Sur le coup, je recrache le liquide, manquant de m'étouffer. Mes yeux s'arrondissent comme deux grosses soucoupes volantes. Nom d'une biscotte, mais qu'est-ce qu'il fout là ? S'il s'avère qu'on le voit ici, c'en est fichu pour moi.
En tournant la tête, un chat est assis sur la chaise au fond. Son pelage roux clair transparaît dans la lumière du soleil. J'ai même l'impression qu'il sourit.
Je demande prestement où se trouvent les toilettes et ne perd pas une seconde de plus. Je dois sortir par derrière. Mais comment ? Oh si je sais... là... ils vont me voir, c'est sûr ! Si je reste discrète, ils n'y verront que du feu !
Je passe par la fenêtre baie vitrée puis me retrouve devant une haie. Je fais le tour de la maison et les aperçois, tous les deux, en train se marrer. Je vais éviter de m'arracher les cheveux maintenant, histoire d'en garder un peu. Quand les deux compères m'aperçoivent, ils sourient. Certes, pas comme nous, humains, mais leur expression faciale est enjôleuse.
— Mais qu'est-ce que vous foutez ici ? Ce n'est pas un endroit pour vous !
C'est Félix qui rétorque le premier :
— Bah écoute, comme tu peux le constater, nous étions curieux de visiter les environs. Et rester ainsi enfermés dans un sombre lieu n'est pas très plaisant.
Par pure précaution, je tourne la tête de gauche à droite, pour m'assurer que personne ne nous ait suivis.

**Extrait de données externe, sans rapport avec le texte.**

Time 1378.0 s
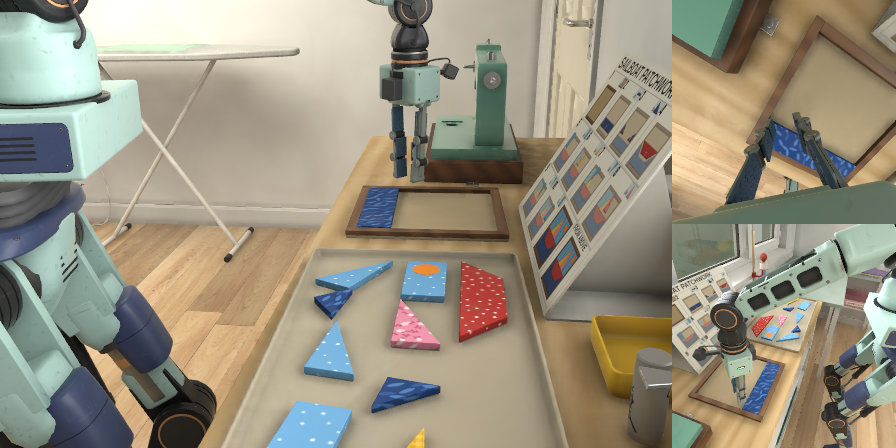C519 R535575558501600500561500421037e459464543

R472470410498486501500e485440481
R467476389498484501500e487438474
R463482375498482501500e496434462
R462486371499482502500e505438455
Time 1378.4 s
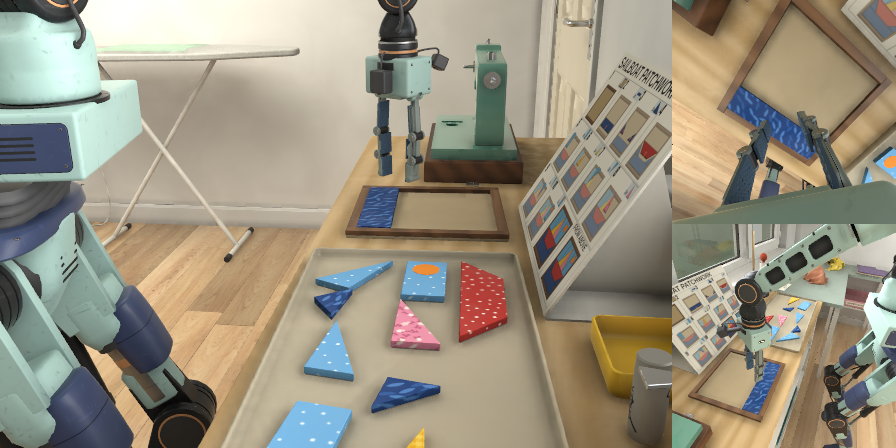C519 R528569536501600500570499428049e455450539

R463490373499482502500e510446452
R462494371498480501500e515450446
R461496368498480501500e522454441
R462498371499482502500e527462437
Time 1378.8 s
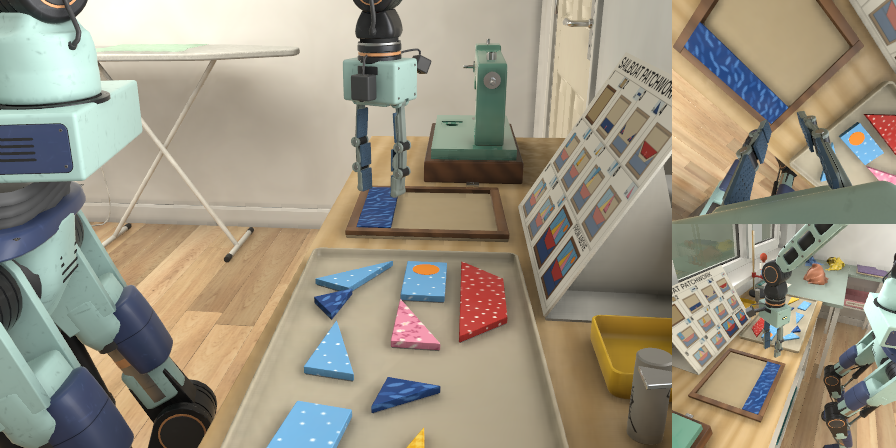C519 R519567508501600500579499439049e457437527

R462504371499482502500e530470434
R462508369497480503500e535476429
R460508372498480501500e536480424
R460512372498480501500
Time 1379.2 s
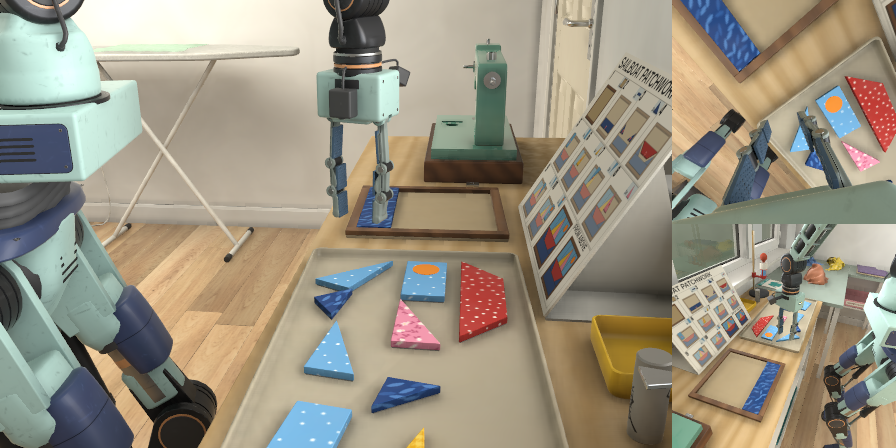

— Très bien. Le seul problème, c'est que les dragons ne sont pas censées exister. Encore, Oxorion ne présente aucune particularité physique hors du commun. C'est un cheval comme les autres. Mais toi, Félix... si quelqu'un venait à découvrir ton existence, on ne serait pas dans la mouise !
Le vent se fait très doux par rapport à ce matin. De ce fait, des pas se font entendre. Merde !
— Vite ! Partez ! Quelqu'un arrive !
Je fais de grands gestes pour leur faire peur. Ils s'éxécutent sans broncher, se cachant derrière le muret qui mène chez la maison de mes grands-parents et celle de Sarah.
Par tout hasard, Robin arrive, muni de son sweet blanc et son pantalon noir.
— Tu parles toute seule ?
— Tu ne le savais pas, depuis le temps ?
Mon innocence ainsi que mon répondant lui en bouchent un coin. Bien fait !
— Si... malheureusement... non sérieusement.
S'il croit que je vais lui dire que je parlais à un dragon et un cheval, il peut se mettre le doigt dans l'œil.
— J'ai pas le droit d'avoir des amis imaginaires ?
En partant, je me retourne pour lui adresser un clin d'œil. En guise de réponse, il fronce les sourcils. Je sais qu'il ne me croit pas, je le sais. C'est évident. Mais pour rien au monde, je ne lui révélerai. Même sous la torture. Surtout, que cachés derrière le muret, Oxorion et Félix n'ont pas raté une miette de notre discussion...
Après cette entrevue chargée en émotions, j'ai décidée de m'asseoir sur les marches, au seuil de la porte de chez mamie et attendre, perdue dans mes pensées. Félix et Oxorion finissent par me rejoindre au pas. Oxorion comprend très vite ce que je voulais dire... avant même que j'en place une.
— Si c'est ça qui t'inquiète, non, personne ne nous a vus. Et fort heureusement.
Je souffle de soulagement, mais également de désespoir.
— Robin a tout vu... je le sens.
Félix répond calmement :
— S'il te connait bien — ou du moins, il le pense — il sera loin de se douter de toute cette ménagerie.
— Je l'espère.
Le silence est d'or. Seul le bruissement des feuilles vient s'ajouter.
— Vous êtes inconscients ! À une minute près et vous auriez pu vous faire remarquer !
Je peux voir Oxorion lever les yeux au ciel.
— Tu nous prends pour des débutants ? On a un minimum d'expérience dans le domaine, ma chère Roxane. La discrétion, c'est mon fort. Ne t'en fais pas.
— Je l'espère bien..., Rajouté-je dans un souffle.